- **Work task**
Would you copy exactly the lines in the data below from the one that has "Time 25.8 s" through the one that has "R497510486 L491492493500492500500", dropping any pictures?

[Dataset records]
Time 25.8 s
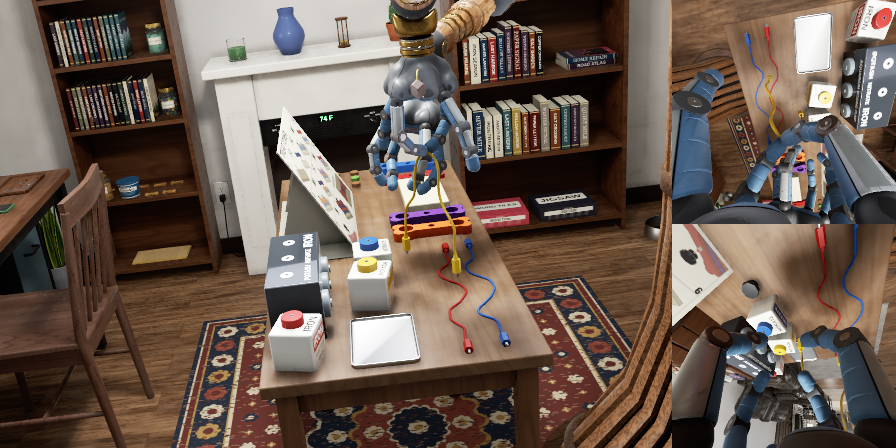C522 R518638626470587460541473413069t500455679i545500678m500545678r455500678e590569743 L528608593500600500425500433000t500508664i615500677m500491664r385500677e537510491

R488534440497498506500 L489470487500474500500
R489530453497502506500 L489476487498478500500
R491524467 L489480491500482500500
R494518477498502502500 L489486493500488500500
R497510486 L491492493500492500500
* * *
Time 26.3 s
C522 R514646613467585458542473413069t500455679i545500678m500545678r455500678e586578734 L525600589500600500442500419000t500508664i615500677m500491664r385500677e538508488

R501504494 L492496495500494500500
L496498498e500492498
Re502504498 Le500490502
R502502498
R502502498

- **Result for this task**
Time 25.8 s
C522 R518638626470587460541473413069t500455679i545500678m500545678r455500678e590569743 L528608593500600500425500433000t500508664i615500677m500491664r385500677e537510491

R488534440497498506500 L489470487500474500500
R489530453497502506500 L489476487498478500500
R491524467 L489480491500482500500
R494518477498502502500 L489486493500488500500
R497510486 L491492493500492500500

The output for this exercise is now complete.